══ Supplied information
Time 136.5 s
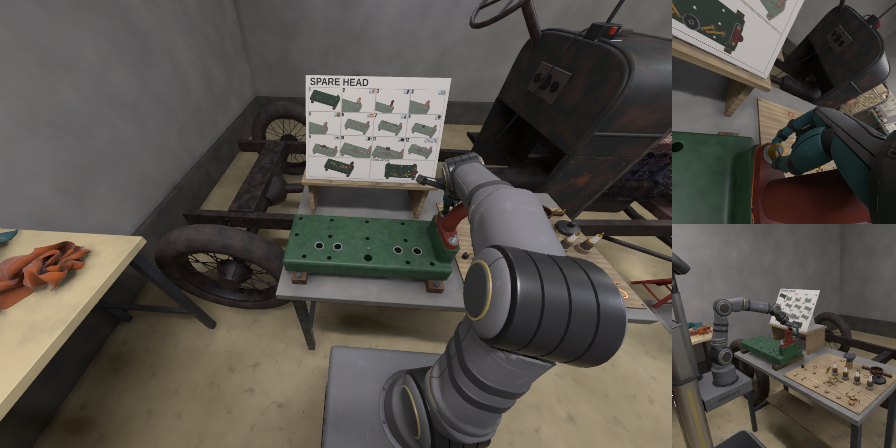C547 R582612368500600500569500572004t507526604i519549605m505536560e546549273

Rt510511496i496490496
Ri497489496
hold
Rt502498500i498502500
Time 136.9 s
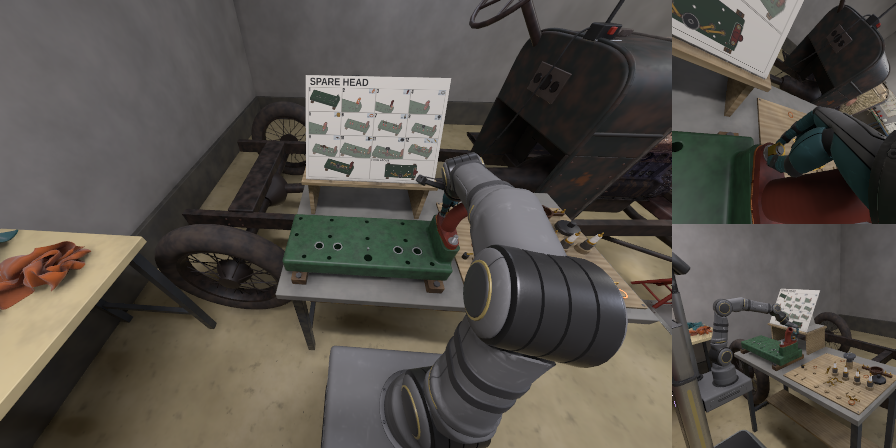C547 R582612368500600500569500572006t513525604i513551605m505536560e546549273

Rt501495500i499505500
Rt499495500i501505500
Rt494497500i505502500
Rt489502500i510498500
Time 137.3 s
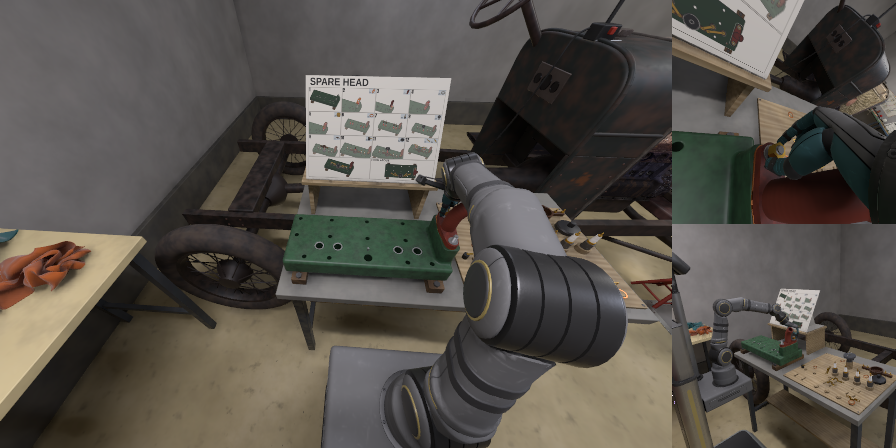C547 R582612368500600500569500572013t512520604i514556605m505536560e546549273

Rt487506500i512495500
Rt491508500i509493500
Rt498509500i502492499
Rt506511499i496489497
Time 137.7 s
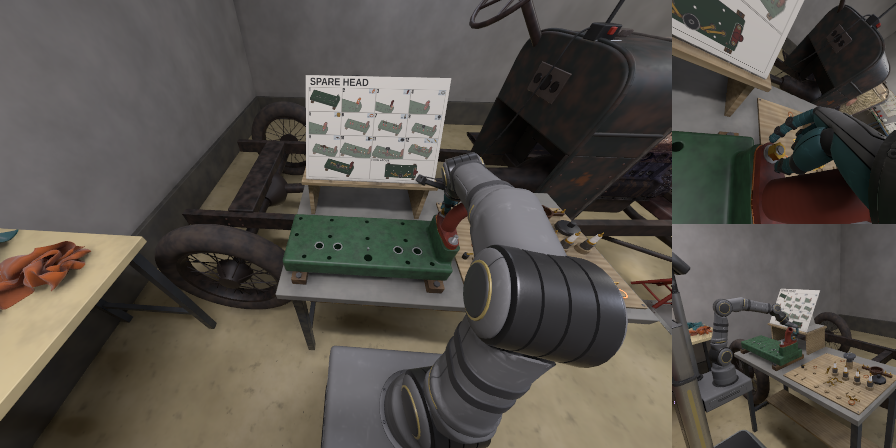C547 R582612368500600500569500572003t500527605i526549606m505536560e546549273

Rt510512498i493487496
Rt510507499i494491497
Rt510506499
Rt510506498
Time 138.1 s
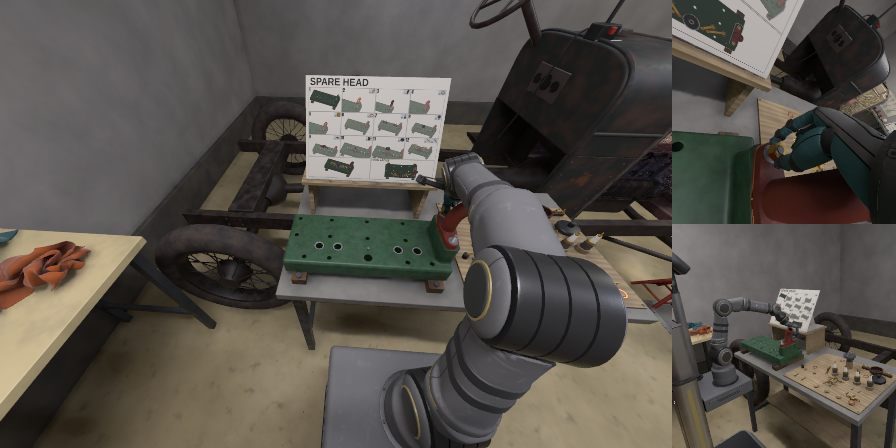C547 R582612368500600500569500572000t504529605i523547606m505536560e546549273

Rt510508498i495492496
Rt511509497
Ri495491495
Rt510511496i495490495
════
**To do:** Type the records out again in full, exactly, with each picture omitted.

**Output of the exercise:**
Time 136.5 s
C547 R582612368500600500569500572004t507526604i519549605m505536560e546549273

Rt510511496i496490496
Ri497489496
hold
Rt502498500i498502500
Time 136.9 s
C547 R582612368500600500569500572006t513525604i513551605m505536560e546549273

Rt501495500i499505500
Rt499495500i501505500
Rt494497500i505502500
Rt489502500i510498500
Time 137.3 s
C547 R582612368500600500569500572013t512520604i514556605m505536560e546549273

Rt487506500i512495500
Rt491508500i509493500
Rt498509500i502492499
Rt506511499i496489497
Time 137.7 s
C547 R582612368500600500569500572003t500527605i526549606m505536560e546549273

Rt510512498i493487496
Rt510507499i494491497
Rt510506499
Rt510506498
Time 138.1 s
C547 R582612368500600500569500572000t504529605i523547606m505536560e546549273

Rt510508498i495492496
Rt511509497
Ri495491495
Rt510511496i495490495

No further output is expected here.